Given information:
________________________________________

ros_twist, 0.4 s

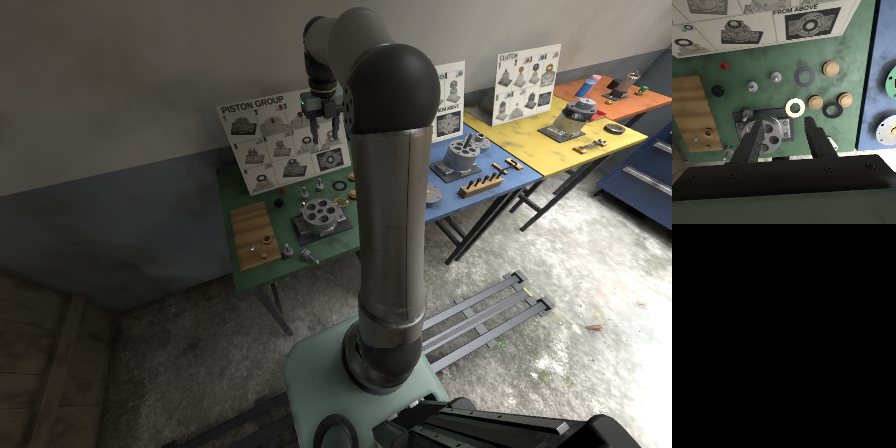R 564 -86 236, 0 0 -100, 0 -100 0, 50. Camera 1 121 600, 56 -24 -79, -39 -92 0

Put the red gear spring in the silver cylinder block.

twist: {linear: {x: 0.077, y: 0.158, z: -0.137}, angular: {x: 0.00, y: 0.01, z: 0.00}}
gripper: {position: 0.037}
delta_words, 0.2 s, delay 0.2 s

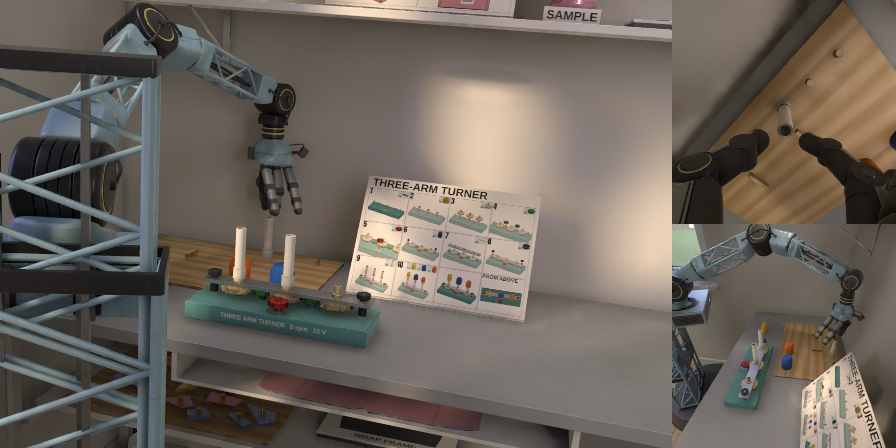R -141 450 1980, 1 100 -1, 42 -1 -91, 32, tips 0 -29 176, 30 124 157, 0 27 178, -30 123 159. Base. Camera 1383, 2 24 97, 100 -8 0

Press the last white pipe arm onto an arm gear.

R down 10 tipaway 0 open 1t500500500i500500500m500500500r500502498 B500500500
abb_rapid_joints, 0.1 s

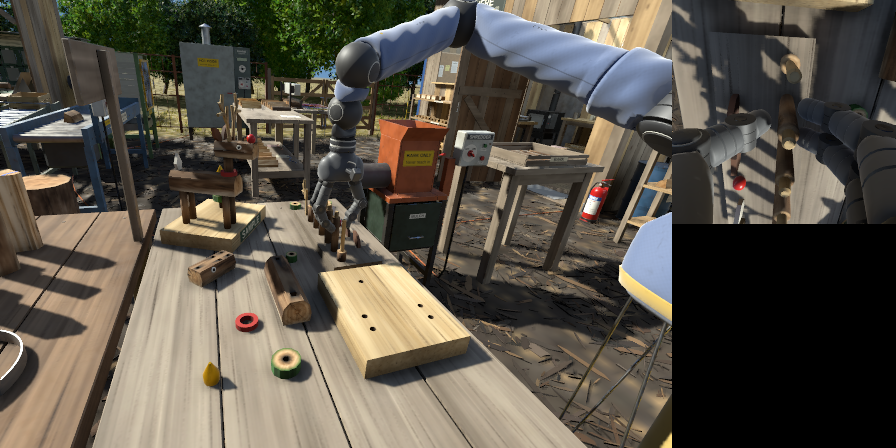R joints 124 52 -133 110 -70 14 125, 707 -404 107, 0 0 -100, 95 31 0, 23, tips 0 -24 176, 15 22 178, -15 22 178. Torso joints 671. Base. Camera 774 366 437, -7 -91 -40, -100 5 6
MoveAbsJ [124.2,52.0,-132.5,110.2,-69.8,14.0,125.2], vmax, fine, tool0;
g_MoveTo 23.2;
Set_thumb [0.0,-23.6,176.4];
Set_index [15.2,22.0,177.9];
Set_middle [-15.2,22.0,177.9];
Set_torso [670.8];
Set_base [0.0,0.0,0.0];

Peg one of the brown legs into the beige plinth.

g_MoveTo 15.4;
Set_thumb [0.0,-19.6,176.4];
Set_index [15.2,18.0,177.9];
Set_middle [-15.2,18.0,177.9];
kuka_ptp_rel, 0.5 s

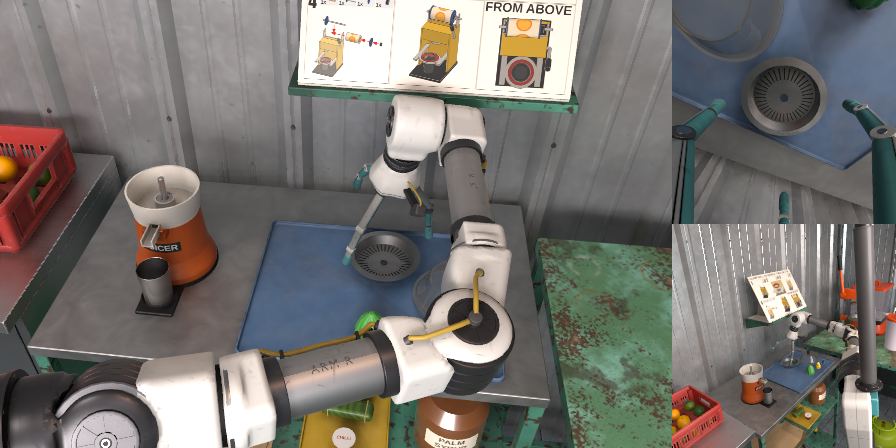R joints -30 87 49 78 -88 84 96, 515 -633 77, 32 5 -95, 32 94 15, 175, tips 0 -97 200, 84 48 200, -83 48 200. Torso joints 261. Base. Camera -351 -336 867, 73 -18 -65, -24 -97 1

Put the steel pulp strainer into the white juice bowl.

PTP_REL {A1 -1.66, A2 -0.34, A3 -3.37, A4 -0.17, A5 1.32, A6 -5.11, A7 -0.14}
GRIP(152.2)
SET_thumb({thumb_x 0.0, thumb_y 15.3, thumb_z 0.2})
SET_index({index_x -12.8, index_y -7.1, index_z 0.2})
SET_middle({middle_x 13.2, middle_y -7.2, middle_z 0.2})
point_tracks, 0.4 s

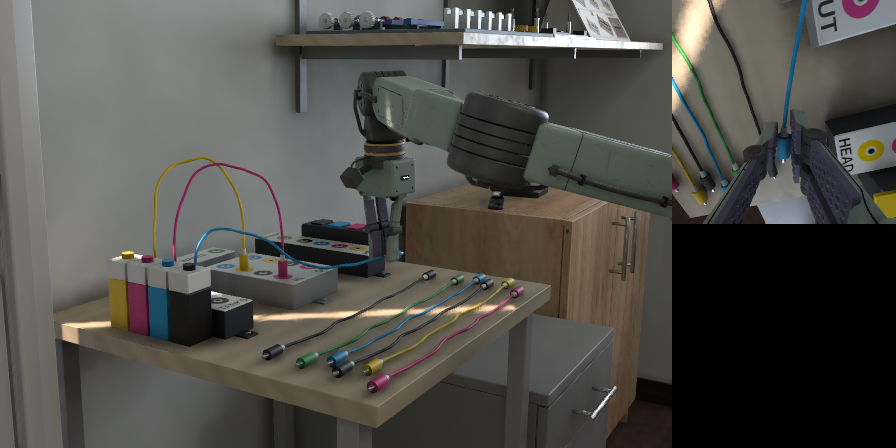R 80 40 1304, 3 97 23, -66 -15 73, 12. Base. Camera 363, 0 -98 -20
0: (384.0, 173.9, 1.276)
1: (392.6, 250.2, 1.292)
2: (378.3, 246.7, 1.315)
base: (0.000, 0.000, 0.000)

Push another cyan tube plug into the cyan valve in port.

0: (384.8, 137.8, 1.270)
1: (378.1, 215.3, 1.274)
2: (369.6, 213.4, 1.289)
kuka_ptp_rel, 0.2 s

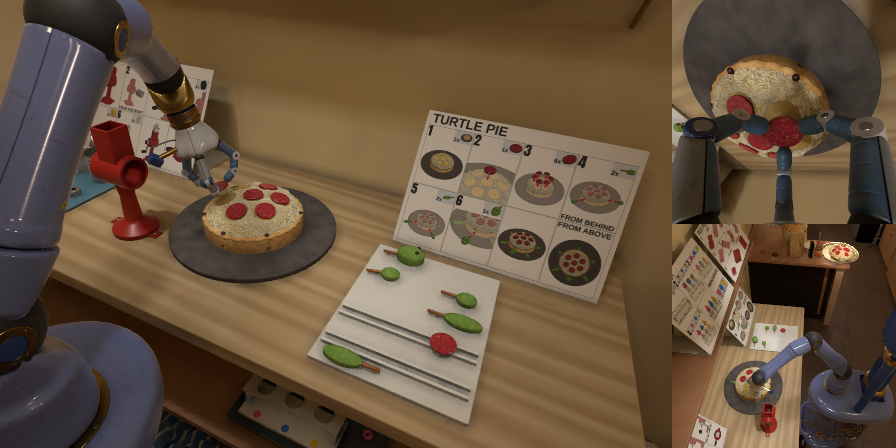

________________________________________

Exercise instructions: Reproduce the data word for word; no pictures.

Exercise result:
ros_twist, 0.4 s

R 564 -86 236, 0 0 -100, 0 -100 0, 50. Camera 1 121 600, 56 -24 -79, -39 -92 0

Put the red gear spring in the silver cylinder block.

twist: {linear: {x: 0.077, y: 0.158, z: -0.137}, angular: {x: 0.00, y: 0.01, z: 0.00}}
gripper: {position: 0.037}
delta_words, 0.2 s, delay 0.2 s

R -141 450 1980, 1 100 -1, 42 -1 -91, 32, tips 0 -29 176, 30 124 157, 0 27 178, -30 123 159. Base. Camera 1383, 2 24 97, 100 -8 0

Press the last white pipe arm onto an arm gear.

R down 10 tipaway 0 open 1t500500500i500500500m500500500r500502498 B500500500
abb_rapid_joints, 0.1 s

R joints 124 52 -133 110 -70 14 125, 707 -404 107, 0 0 -100, 95 31 0, 23, tips 0 -24 176, 15 22 178, -15 22 178. Torso joints 671. Base. Camera 774 366 437, -7 -91 -40, -100 5 6
MoveAbsJ [124.2,52.0,-132.5,110.2,-69.8,14.0,125.2], vmax, fine, tool0;
g_MoveTo 23.2;
Set_thumb [0.0,-23.6,176.4];
Set_index [15.2,22.0,177.9];
Set_middle [-15.2,22.0,177.9];
Set_torso [670.8];
Set_base [0.0,0.0,0.0];

Peg one of the brown legs into the beige plinth.

g_MoveTo 15.4;
Set_thumb [0.0,-19.6,176.4];
Set_index [15.2,18.0,177.9];
Set_middle [-15.2,18.0,177.9];
kuka_ptp_rel, 0.5 s

R joints -30 87 49 78 -88 84 96, 515 -633 77, 32 5 -95, 32 94 15, 175, tips 0 -97 200, 84 48 200, -83 48 200. Torso joints 261. Base. Camera -351 -336 867, 73 -18 -65, -24 -97 1

Put the steel pulp strainer into the white juice bowl.

PTP_REL {A1 -1.66, A2 -0.34, A3 -3.37, A4 -0.17, A5 1.32, A6 -5.11, A7 -0.14}
GRIP(152.2)
SET_thumb({thumb_x 0.0, thumb_y 15.3, thumb_z 0.2})
SET_index({index_x -12.8, index_y -7.1, index_z 0.2})
SET_middle({middle_x 13.2, middle_y -7.2, middle_z 0.2})
point_tracks, 0.4 s

R 80 40 1304, 3 97 23, -66 -15 73, 12. Base. Camera 363, 0 -98 -20
0: (384.0, 173.9, 1.276)
1: (392.6, 250.2, 1.292)
2: (378.3, 246.7, 1.315)
base: (0.000, 0.000, 0.000)

Push another cyan tube plug into the cyan valve in port.

0: (384.8, 137.8, 1.270)
1: (378.1, 215.3, 1.274)
2: (369.6, 213.4, 1.289)
kuka_ptp_rel, 0.2 s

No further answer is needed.